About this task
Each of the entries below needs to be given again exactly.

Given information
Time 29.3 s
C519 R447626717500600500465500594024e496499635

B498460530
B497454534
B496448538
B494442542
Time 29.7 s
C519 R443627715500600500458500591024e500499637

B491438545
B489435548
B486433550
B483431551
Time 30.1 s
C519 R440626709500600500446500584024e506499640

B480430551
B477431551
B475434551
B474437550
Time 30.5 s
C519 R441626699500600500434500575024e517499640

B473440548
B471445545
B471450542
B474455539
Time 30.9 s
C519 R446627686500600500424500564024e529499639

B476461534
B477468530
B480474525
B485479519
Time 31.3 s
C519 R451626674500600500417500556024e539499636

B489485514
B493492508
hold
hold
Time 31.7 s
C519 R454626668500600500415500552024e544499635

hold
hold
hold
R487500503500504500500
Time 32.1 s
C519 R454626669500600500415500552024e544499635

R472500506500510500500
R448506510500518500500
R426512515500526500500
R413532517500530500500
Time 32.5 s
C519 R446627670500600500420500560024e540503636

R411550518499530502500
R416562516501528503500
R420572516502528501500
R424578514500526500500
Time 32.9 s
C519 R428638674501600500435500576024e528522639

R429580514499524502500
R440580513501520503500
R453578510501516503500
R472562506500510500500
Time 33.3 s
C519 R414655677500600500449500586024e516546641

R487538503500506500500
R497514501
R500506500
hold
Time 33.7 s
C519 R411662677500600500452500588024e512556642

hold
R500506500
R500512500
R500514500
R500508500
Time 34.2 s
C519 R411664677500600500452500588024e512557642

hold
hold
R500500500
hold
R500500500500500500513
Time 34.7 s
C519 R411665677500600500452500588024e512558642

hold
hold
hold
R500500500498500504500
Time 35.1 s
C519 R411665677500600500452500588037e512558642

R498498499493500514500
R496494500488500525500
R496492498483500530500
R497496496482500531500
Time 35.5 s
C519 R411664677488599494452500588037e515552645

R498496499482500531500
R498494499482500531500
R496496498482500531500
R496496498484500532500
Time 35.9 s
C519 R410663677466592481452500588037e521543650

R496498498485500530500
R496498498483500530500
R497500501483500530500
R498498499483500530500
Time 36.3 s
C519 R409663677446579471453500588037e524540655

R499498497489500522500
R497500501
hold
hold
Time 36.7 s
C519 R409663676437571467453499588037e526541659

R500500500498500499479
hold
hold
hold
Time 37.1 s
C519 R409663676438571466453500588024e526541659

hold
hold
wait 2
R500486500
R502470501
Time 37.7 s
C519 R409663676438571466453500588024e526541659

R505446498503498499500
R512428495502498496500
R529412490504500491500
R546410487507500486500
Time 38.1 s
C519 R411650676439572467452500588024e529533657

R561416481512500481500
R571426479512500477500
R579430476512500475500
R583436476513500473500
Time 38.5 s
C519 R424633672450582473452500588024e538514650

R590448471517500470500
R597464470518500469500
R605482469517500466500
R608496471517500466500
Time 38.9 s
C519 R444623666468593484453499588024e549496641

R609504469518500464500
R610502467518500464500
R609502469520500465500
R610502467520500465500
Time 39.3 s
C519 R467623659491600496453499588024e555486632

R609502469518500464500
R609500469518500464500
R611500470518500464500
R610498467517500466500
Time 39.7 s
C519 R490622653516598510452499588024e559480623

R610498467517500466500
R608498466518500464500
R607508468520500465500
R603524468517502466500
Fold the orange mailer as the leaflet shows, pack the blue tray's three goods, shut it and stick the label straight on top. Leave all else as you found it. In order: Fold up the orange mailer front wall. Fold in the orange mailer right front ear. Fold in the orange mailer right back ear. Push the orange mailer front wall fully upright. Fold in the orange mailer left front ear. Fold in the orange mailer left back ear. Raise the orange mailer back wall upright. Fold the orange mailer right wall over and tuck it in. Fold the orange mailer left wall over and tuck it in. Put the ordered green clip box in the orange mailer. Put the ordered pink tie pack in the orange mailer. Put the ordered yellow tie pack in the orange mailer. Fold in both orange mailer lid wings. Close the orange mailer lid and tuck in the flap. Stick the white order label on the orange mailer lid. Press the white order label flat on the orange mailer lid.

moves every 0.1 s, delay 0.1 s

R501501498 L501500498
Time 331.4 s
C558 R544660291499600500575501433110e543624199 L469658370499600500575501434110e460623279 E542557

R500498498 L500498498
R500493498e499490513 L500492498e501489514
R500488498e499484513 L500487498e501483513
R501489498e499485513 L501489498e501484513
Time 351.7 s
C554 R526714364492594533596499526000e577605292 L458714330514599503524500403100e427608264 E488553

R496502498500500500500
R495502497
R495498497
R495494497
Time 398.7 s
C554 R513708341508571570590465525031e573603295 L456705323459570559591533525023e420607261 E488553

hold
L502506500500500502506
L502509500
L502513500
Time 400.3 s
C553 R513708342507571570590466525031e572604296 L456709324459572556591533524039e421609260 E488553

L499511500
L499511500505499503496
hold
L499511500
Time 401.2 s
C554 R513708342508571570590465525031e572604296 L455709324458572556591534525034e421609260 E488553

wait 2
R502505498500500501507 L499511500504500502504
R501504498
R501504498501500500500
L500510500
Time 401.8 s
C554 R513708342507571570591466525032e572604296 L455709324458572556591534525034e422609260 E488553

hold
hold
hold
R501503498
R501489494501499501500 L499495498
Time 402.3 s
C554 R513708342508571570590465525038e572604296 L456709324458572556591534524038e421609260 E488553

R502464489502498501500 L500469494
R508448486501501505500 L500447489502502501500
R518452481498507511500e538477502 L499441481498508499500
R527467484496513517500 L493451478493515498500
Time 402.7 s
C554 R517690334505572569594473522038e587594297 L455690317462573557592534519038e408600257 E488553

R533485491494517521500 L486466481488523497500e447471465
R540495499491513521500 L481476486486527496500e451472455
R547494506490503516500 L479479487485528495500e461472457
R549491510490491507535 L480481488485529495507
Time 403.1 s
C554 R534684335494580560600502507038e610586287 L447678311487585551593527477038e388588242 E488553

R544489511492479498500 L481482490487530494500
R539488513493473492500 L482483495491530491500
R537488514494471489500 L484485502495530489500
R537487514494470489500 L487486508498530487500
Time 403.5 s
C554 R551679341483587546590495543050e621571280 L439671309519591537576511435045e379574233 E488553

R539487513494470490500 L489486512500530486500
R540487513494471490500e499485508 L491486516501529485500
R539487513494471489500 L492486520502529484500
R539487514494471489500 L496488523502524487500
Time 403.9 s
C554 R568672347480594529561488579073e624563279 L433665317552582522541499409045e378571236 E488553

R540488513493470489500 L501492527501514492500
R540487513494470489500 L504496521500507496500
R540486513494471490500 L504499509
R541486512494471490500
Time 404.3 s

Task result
Time 29.3 s
C519 R447626717500600500465500594024e496499635

B498460530
B497454534
B496448538
B494442542
Time 29.7 s
C519 R443627715500600500458500591024e500499637

B491438545
B489435548
B486433550
B483431551
Time 30.1 s
C519 R440626709500600500446500584024e506499640

B480430551
B477431551
B475434551
B474437550
Time 30.5 s
C519 R441626699500600500434500575024e517499640

B473440548
B471445545
B471450542
B474455539
Time 30.9 s
C519 R446627686500600500424500564024e529499639

B476461534
B477468530
B480474525
B485479519
Time 31.3 s
C519 R451626674500600500417500556024e539499636

B489485514
B493492508
hold
hold
Time 31.7 s
C519 R454626668500600500415500552024e544499635

hold
hold
hold
R487500503500504500500
Time 32.1 s
C519 R454626669500600500415500552024e544499635

R472500506500510500500
R448506510500518500500
R426512515500526500500
R413532517500530500500
Time 32.5 s
C519 R446627670500600500420500560024e540503636

R411550518499530502500
R416562516501528503500
R420572516502528501500
R424578514500526500500
Time 32.9 s
C519 R428638674501600500435500576024e528522639

R429580514499524502500
R440580513501520503500
R453578510501516503500
R472562506500510500500
Time 33.3 s
C519 R414655677500600500449500586024e516546641

R487538503500506500500
R497514501
R500506500
hold
Time 33.7 s
C519 R411662677500600500452500588024e512556642

hold
R500506500
R500512500
R500514500
R500508500
Time 34.2 s
C519 R411664677500600500452500588024e512557642

hold
hold
R500500500
hold
R500500500500500500513
Time 34.7 s
C519 R411665677500600500452500588024e512558642

hold
hold
hold
R500500500498500504500
Time 35.1 s
C519 R411665677500600500452500588037e512558642

R498498499493500514500
R496494500488500525500
R496492498483500530500
R497496496482500531500
Time 35.5 s
C519 R411664677488599494452500588037e515552645

R498496499482500531500
R498494499482500531500
R496496498482500531500
R496496498484500532500
Time 35.9 s
C519 R410663677466592481452500588037e521543650

R496498498485500530500
R496498498483500530500
R497500501483500530500
R498498499483500530500
Time 36.3 s
C519 R409663677446579471453500588037e524540655

R499498497489500522500
R497500501
hold
hold
Time 36.7 s
C519 R409663676437571467453499588037e526541659

R500500500498500499479
hold
hold
hold
Time 37.1 s
C519 R409663676438571466453500588024e526541659

hold
hold
wait 2
R500486500
R502470501
Time 37.7 s
C519 R409663676438571466453500588024e526541659

R505446498503498499500
R512428495502498496500
R529412490504500491500
R546410487507500486500
Time 38.1 s
C519 R411650676439572467452500588024e529533657

R561416481512500481500
R571426479512500477500
R579430476512500475500
R583436476513500473500
Time 38.5 s
C519 R424633672450582473452500588024e538514650

R590448471517500470500
R597464470518500469500
R605482469517500466500
R608496471517500466500
Time 38.9 s
C519 R444623666468593484453499588024e549496641

R609504469518500464500
R610502467518500464500
R609502469520500465500
R610502467520500465500
Time 39.3 s
C519 R467623659491600496453499588024e555486632

R609502469518500464500
R609500469518500464500
R611500470518500464500
R610498467517500466500
Time 39.7 s
C519 R490622653516598510452499588024e559480623

R610498467517500466500
R608498466518500464500
R607508468520500465500
R603524468517502466500
Fold the orange mailer as the leaflet shows, pack the blue tray's three goods, shut it and stick the label straight on top. Leave all else as you found it. In order: Fold up the orange mailer front wall. Fold in the orange mailer right front ear. Fold in the orange mailer right back ear. Push the orange mailer front wall fully upright. Fold in the orange mailer left front ear. Fold in the orange mailer left back ear. Raise the orange mailer back wall upright. Fold the orange mailer right wall over and tuck it in. Fold the orange mailer left wall over and tuck it in. Put the ordered green clip box in the orange mailer. Put the ordered pink tie pack in the orange mailer. Put the ordered yellow tie pack in the orange mailer. Fold in both orange mailer lid wings. Close the orange mailer lid and tuck in the flap. Stick the white order label on the orange mailer lid. Press the white order label flat on the orange mailer lid.

moves every 0.1 s, delay 0.1 s

R501501498 L501500498
Time 331.4 s
C558 R544660291499600500575501433110e543624199 L469658370499600500575501434110e460623279 E542557

R500498498 L500498498
R500493498e499490513 L500492498e501489514
R500488498e499484513 L500487498e501483513
R501489498e499485513 L501489498e501484513
Time 351.7 s
C554 R526714364492594533596499526000e577605292 L458714330514599503524500403100e427608264 E488553

R496502498500500500500
R495502497
R495498497
R495494497
Time 398.7 s
C554 R513708341508571570590465525031e573603295 L456705323459570559591533525023e420607261 E488553

hold
L502506500500500502506
L502509500
L502513500
Time 400.3 s
C553 R513708342507571570590466525031e572604296 L456709324459572556591533524039e421609260 E488553

L499511500
L499511500505499503496
hold
L499511500
Time 401.2 s
C554 R513708342508571570590465525031e572604296 L455709324458572556591534525034e421609260 E488553

wait 2
R502505498500500501507 L499511500504500502504
R501504498
R501504498501500500500
L500510500
Time 401.8 s
C554 R513708342507571570591466525032e572604296 L455709324458572556591534525034e422609260 E488553

hold
hold
hold
R501503498
R501489494501499501500 L499495498
Time 402.3 s
C554 R513708342508571570590465525038e572604296 L456709324458572556591534524038e421609260 E488553

R502464489502498501500 L500469494
R508448486501501505500 L500447489502502501500
R518452481498507511500e538477502 L499441481498508499500
R527467484496513517500 L493451478493515498500
Time 402.7 s
C554 R517690334505572569594473522038e587594297 L455690317462573557592534519038e408600257 E488553

R533485491494517521500 L486466481488523497500e447471465
R540495499491513521500 L481476486486527496500e451472455
R547494506490503516500 L479479487485528495500e461472457
R549491510490491507535 L480481488485529495507
Time 403.1 s
C554 R534684335494580560600502507038e610586287 L447678311487585551593527477038e388588242 E488553

R544489511492479498500 L481482490487530494500
R539488513493473492500 L482483495491530491500
R537488514494471489500 L484485502495530489500
R537487514494470489500 L487486508498530487500
Time 403.5 s
C554 R551679341483587546590495543050e621571280 L439671309519591537576511435045e379574233 E488553

R539487513494470490500 L489486512500530486500
R540487513494471490500e499485508 L491486516501529485500
R539487513494471489500 L492486520502529484500
R539487514494471489500 L496488523502524487500
Time 403.9 s
C554 R568672347480594529561488579073e624563279 L433665317552582522541499409045e378571236 E488553

R540488513493470489500 L501492527501514492500
R540487513494470489500 L504496521500507496500
R540486513494471490500 L504499509
R541486512494471490500
Time 404.3 s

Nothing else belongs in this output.